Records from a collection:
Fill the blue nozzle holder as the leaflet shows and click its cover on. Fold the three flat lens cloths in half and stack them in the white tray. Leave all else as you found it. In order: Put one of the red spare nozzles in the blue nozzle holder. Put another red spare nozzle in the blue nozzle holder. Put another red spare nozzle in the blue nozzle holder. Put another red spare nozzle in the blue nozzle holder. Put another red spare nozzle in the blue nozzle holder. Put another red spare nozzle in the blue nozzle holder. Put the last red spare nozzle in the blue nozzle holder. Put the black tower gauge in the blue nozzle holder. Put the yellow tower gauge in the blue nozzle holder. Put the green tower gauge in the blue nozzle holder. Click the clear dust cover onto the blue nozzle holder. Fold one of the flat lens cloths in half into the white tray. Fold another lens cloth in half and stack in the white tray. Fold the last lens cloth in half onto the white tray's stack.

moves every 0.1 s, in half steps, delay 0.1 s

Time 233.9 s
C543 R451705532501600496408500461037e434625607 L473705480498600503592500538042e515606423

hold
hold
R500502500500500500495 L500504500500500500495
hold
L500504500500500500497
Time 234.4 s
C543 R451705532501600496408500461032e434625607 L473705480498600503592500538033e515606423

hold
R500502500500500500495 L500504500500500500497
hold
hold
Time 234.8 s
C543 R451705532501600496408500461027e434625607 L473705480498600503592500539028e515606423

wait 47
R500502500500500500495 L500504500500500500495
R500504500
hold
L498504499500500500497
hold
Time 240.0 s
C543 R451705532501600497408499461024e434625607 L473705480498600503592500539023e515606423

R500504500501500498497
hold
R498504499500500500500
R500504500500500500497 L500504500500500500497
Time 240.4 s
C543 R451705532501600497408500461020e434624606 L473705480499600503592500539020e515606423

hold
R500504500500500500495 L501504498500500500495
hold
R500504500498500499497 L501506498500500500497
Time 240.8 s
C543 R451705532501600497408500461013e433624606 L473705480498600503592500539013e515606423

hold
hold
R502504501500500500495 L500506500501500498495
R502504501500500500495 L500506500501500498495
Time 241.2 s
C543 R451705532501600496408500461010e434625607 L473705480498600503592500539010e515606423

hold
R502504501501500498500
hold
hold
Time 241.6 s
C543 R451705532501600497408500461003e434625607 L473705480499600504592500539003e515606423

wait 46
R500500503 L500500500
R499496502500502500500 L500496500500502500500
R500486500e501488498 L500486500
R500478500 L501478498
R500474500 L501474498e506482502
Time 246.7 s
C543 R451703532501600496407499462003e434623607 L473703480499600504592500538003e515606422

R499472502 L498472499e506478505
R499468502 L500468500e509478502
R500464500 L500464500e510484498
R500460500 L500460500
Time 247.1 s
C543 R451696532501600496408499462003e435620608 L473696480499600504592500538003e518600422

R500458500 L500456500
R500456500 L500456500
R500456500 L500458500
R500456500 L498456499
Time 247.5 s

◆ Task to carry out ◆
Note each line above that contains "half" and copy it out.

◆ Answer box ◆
Fill the blue nozzle holder as the leaflet shows and click its cover on. Fold the three flat lens cloths in half and stack them in the white tray. Leave all else as you found it. In order: Put one of the red spare nozzles in the blue nozzle holder. Put another red spare nozzle in the blue nozzle holder. Put another red spare nozzle in the blue nozzle holder. Put another red spare nozzle in the blue nozzle holder. Put another red spare nozzle in the blue nozzle holder. Put another red spare nozzle in the blue nozzle holder. Put the last red spare nozzle in the blue nozzle holder. Put the black tower gauge in the blue nozzle holder. Put the yellow tower gauge in the blue nozzle holder. Put the green tower gauge in the blue nozzle holder. Click the clear dust cover onto the blue nozzle holder. Fold one of the flat lens cloths in half into the white tray. Fold another lens cloth in half and stack in the white tray. Fold the last lens cloth in half onto the white tray's stack.
moves every 0.1 s, in half steps, delay 0.1 s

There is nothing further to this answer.